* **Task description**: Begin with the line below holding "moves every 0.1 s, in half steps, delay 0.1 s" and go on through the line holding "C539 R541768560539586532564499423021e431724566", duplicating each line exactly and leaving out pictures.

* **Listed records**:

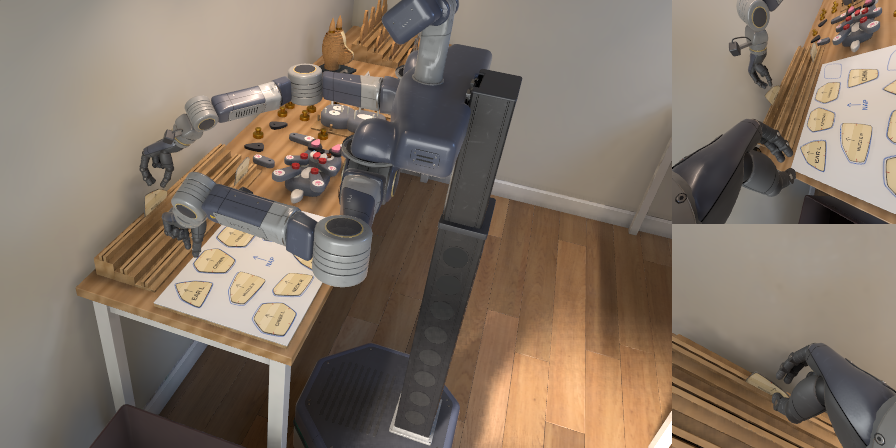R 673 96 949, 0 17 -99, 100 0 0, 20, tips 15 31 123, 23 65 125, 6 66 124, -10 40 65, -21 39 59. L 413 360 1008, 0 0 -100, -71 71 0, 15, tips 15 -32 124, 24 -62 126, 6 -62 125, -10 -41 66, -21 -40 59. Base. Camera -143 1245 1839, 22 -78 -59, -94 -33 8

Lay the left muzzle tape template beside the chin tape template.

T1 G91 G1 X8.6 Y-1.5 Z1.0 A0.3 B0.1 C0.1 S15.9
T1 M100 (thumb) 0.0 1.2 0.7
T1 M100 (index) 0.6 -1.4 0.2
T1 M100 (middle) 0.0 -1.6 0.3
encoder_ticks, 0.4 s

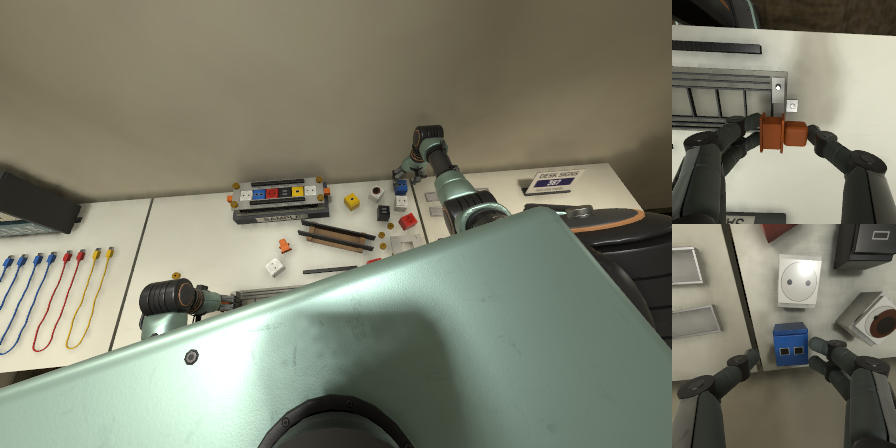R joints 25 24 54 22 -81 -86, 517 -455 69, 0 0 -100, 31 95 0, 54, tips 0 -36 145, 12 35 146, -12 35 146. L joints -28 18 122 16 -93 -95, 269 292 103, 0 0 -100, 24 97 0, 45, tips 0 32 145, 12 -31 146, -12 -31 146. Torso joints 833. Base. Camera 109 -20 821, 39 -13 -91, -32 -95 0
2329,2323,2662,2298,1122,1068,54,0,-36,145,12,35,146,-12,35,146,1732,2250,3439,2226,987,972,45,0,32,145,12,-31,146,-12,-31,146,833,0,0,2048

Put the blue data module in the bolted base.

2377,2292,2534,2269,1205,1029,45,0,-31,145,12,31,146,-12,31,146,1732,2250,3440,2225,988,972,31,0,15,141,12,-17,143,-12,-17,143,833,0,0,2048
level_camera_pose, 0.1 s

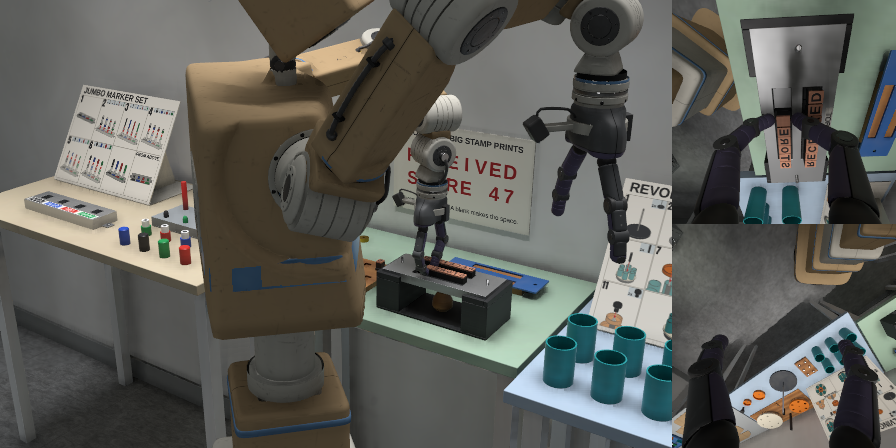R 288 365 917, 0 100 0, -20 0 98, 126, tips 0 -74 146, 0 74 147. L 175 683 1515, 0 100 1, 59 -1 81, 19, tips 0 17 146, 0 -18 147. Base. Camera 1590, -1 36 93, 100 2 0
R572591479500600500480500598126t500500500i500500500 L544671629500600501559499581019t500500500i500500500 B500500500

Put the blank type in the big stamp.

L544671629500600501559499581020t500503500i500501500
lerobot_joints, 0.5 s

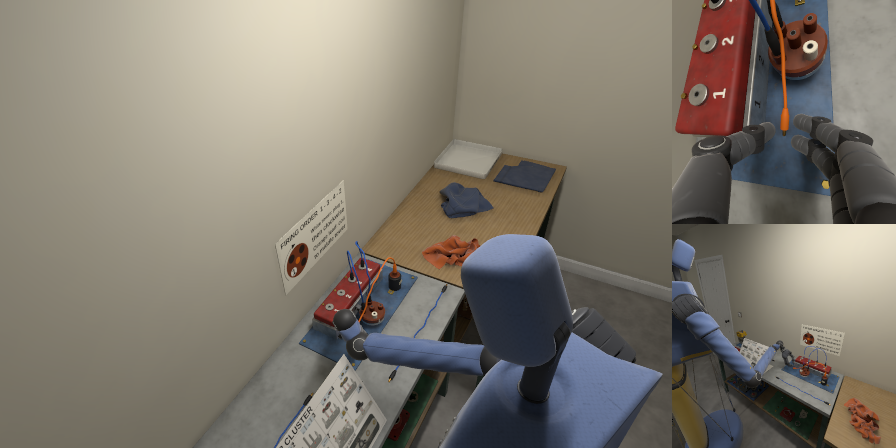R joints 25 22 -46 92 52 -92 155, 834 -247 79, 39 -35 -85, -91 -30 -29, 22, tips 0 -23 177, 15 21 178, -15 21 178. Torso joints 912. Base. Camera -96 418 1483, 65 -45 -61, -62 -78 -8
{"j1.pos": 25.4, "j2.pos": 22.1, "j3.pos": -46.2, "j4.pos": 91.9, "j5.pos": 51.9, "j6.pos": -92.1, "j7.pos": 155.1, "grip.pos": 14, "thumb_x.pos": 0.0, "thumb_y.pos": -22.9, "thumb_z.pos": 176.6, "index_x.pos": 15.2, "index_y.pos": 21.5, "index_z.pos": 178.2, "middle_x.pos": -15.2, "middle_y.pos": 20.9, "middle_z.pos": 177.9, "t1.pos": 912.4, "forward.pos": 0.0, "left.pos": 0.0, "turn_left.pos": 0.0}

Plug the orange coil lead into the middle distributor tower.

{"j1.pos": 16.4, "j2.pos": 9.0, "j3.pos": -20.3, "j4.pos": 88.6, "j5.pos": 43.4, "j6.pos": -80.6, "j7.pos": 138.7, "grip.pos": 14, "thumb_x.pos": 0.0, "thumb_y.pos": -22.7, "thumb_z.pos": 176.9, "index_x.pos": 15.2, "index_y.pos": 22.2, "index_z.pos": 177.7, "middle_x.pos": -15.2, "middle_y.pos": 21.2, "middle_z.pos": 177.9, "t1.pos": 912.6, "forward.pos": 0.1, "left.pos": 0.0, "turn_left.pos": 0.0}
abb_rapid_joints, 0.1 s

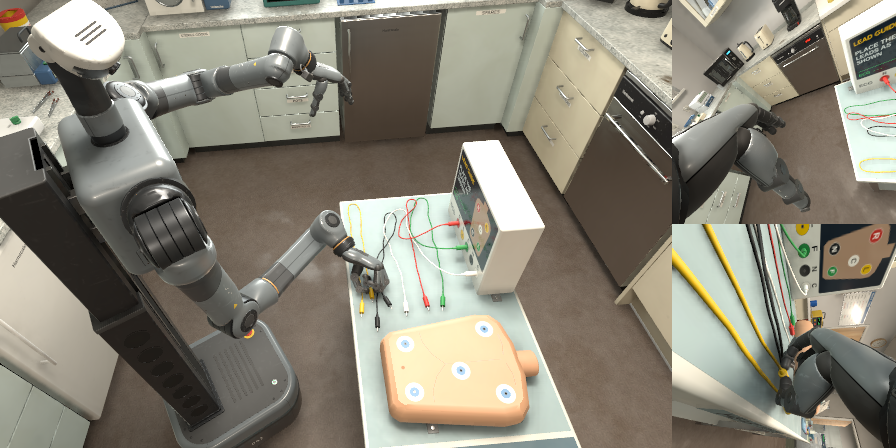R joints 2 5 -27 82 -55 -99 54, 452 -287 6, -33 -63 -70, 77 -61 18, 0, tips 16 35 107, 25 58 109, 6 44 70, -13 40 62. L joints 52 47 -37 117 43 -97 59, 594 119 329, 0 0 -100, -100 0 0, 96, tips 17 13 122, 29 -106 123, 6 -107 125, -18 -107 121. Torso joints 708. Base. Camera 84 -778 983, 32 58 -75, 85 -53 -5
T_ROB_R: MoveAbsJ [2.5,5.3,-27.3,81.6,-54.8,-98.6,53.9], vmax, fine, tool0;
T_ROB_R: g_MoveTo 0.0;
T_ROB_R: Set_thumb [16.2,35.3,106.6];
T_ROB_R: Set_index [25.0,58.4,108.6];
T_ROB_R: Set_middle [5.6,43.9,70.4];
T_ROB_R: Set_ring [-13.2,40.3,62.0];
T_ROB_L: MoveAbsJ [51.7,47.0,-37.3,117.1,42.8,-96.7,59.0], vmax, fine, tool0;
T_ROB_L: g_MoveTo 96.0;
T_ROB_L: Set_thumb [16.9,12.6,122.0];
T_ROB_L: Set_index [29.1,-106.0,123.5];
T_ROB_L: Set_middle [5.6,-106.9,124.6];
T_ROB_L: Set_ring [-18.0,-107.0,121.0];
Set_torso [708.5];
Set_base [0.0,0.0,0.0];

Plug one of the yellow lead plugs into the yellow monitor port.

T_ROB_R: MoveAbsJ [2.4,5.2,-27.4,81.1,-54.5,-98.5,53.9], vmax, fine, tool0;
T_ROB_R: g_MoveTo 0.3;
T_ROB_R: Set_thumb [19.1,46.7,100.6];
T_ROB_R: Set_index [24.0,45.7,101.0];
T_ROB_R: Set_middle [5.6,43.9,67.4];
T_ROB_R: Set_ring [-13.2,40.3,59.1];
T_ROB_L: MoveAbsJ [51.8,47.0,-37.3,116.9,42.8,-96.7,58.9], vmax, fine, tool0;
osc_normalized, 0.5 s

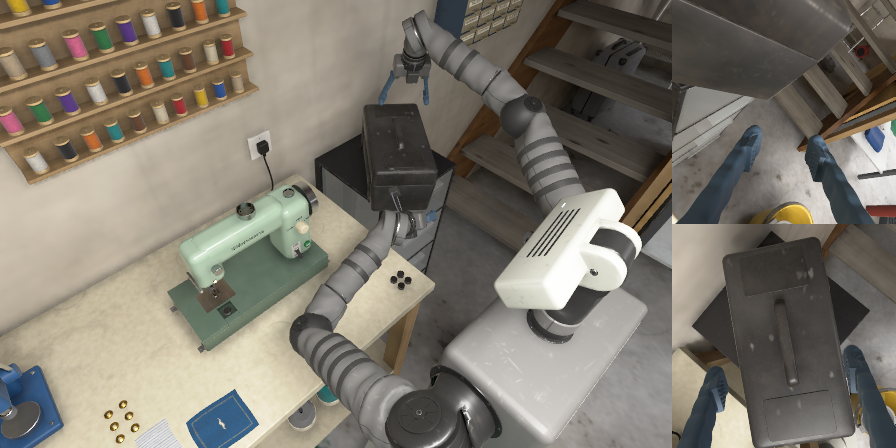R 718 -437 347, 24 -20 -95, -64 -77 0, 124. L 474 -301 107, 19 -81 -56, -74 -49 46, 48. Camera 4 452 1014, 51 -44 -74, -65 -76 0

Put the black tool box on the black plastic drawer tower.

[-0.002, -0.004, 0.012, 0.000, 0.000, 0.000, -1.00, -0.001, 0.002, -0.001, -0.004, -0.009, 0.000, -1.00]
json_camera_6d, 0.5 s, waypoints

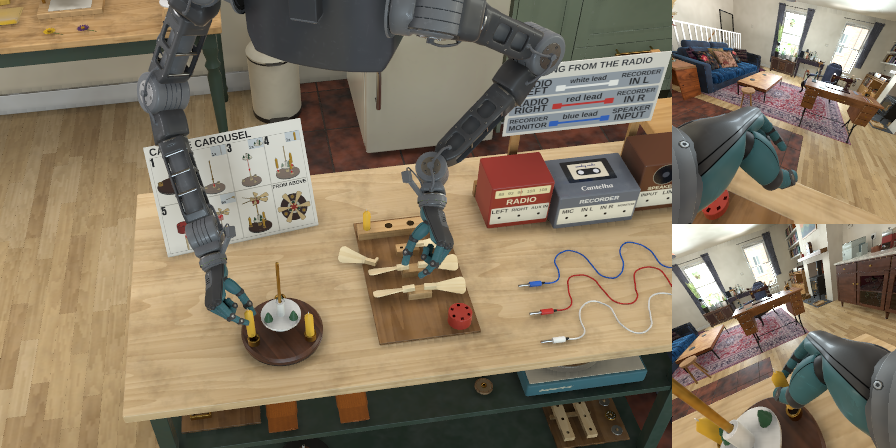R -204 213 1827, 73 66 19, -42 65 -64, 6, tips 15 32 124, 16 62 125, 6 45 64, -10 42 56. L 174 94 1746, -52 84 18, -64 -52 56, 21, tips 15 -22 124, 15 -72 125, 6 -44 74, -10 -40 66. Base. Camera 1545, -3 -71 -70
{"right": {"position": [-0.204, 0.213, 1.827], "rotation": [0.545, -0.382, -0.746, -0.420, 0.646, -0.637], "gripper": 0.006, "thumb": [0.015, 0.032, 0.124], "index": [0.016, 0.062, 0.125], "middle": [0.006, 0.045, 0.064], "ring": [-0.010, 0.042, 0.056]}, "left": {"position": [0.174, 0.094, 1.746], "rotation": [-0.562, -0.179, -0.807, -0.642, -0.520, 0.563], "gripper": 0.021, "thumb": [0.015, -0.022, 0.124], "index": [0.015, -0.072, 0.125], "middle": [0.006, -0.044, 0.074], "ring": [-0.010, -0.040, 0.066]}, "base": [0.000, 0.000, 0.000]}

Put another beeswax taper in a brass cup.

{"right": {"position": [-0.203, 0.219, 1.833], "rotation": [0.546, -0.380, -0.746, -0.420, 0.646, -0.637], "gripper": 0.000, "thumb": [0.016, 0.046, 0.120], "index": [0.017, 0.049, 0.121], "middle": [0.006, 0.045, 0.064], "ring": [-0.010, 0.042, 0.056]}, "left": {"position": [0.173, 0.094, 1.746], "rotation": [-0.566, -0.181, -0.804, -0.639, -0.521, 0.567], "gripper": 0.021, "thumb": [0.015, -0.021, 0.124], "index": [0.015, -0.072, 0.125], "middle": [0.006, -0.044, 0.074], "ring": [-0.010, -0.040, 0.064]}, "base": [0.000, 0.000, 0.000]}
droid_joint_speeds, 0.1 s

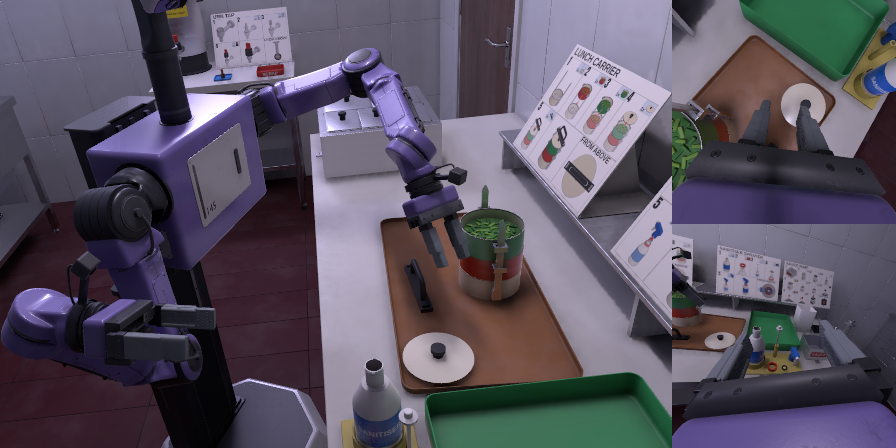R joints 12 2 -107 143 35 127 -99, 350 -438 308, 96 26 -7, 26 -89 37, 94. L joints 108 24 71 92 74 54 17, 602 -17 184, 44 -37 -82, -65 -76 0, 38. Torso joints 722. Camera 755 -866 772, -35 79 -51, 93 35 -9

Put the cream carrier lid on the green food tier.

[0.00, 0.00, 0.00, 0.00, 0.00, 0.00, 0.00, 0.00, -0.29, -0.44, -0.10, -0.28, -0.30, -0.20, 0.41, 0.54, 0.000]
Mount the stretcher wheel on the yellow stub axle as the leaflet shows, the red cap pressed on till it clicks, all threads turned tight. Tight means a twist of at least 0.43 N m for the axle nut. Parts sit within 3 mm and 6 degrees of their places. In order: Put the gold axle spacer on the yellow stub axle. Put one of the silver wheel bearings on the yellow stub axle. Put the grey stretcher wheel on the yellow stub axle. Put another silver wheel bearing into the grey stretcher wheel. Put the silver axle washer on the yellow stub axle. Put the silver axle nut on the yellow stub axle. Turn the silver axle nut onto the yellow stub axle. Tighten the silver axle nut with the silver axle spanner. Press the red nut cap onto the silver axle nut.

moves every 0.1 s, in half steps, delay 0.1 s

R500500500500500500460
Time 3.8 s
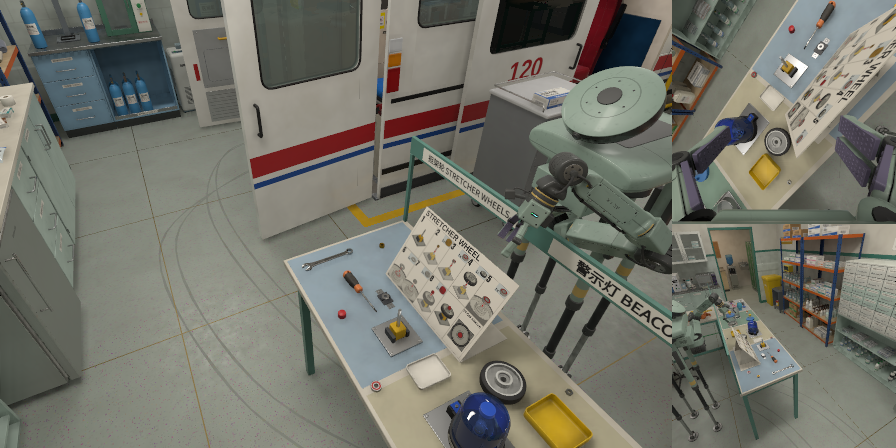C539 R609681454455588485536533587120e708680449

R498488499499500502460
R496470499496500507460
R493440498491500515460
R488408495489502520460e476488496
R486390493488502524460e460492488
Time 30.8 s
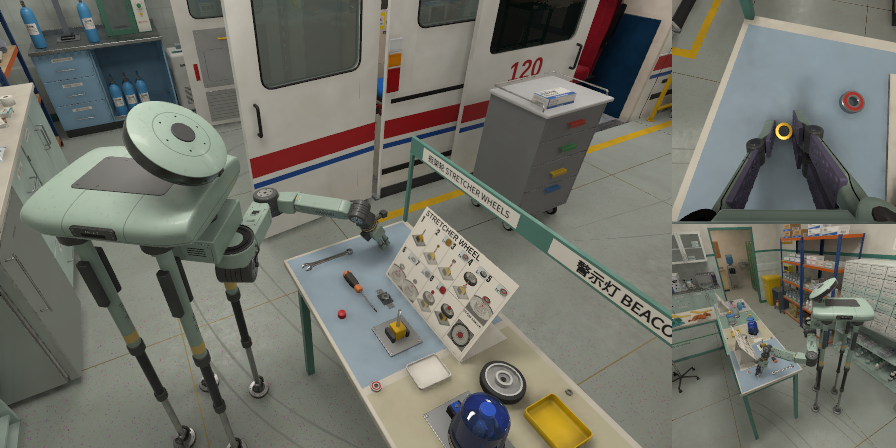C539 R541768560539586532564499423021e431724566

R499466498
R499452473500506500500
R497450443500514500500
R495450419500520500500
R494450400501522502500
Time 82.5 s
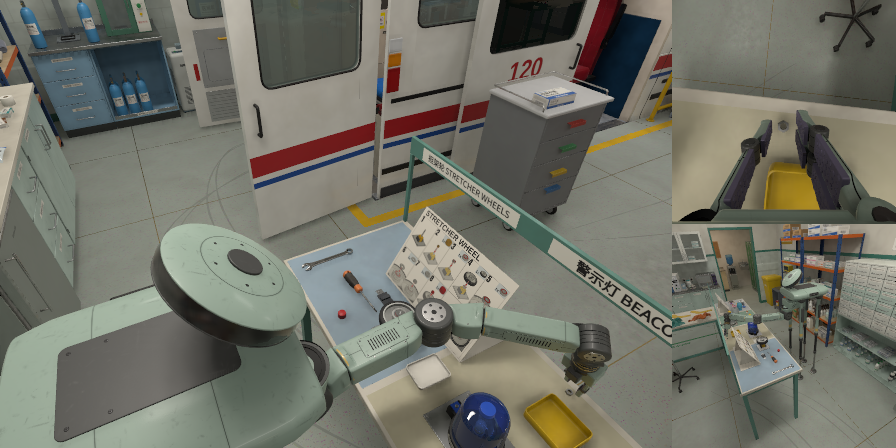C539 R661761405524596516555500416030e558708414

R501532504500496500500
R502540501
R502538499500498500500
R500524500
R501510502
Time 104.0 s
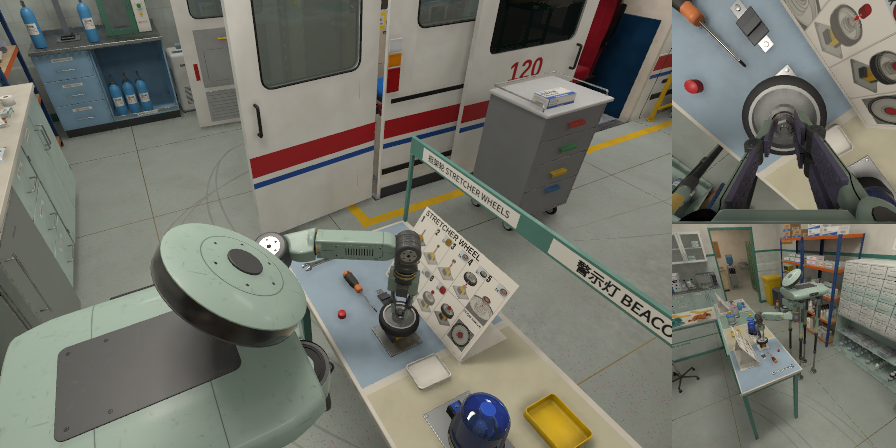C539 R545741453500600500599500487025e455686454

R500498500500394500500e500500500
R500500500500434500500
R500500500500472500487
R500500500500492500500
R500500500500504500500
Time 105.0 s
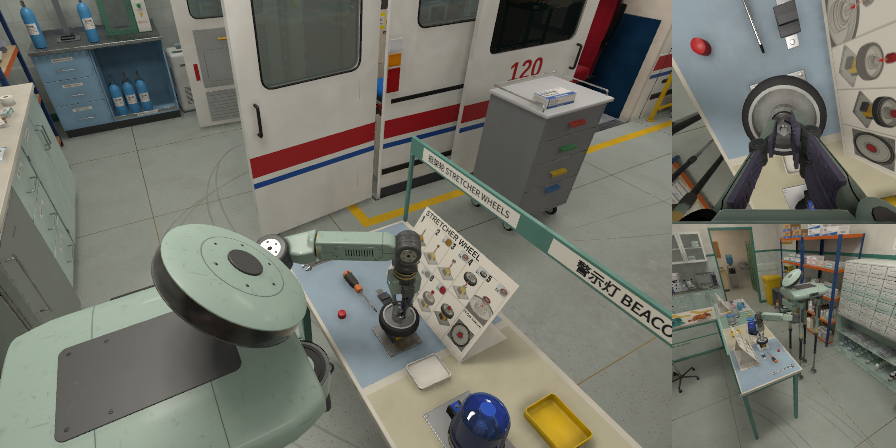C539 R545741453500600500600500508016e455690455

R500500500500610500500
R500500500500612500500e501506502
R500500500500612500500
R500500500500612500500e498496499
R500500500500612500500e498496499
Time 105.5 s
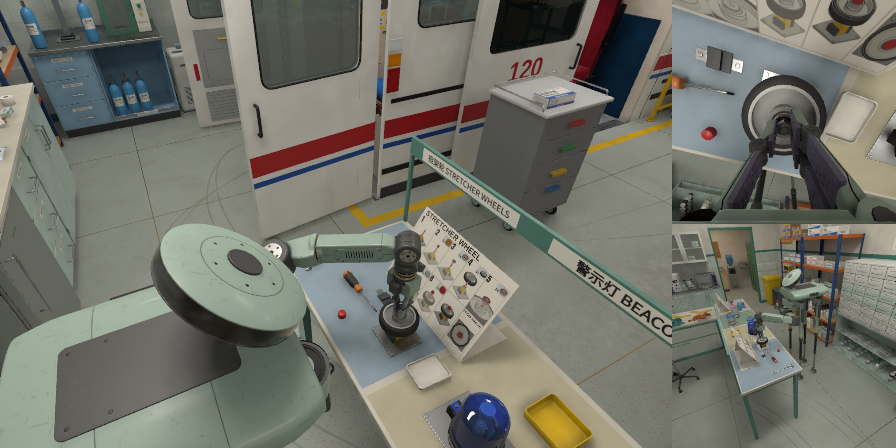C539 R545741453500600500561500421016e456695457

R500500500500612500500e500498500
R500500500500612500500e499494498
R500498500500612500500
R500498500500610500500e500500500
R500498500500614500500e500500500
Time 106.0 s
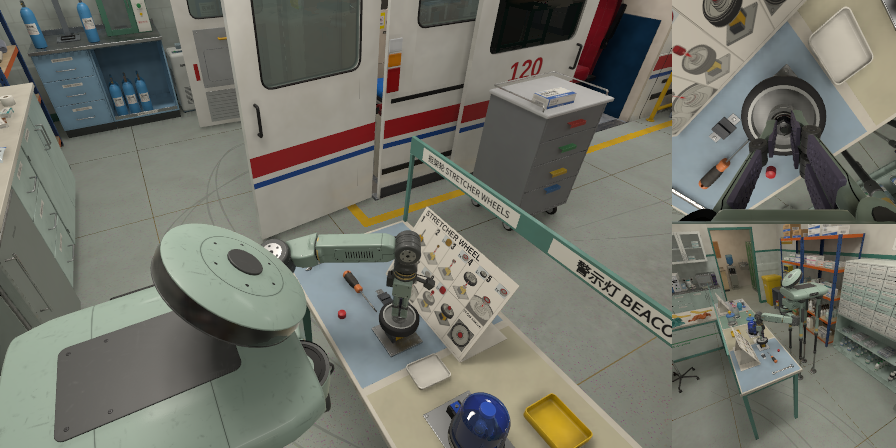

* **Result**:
moves every 0.1 s, in half steps, delay 0.1 s

R500500500500500500460
Time 3.8 s
C539 R609681454455588485536533587120e708680449

R498488499499500502460
R496470499496500507460
R493440498491500515460
R488408495489502520460e476488496
R486390493488502524460e460492488
Time 30.8 s
C539 R541768560539586532564499423021e431724566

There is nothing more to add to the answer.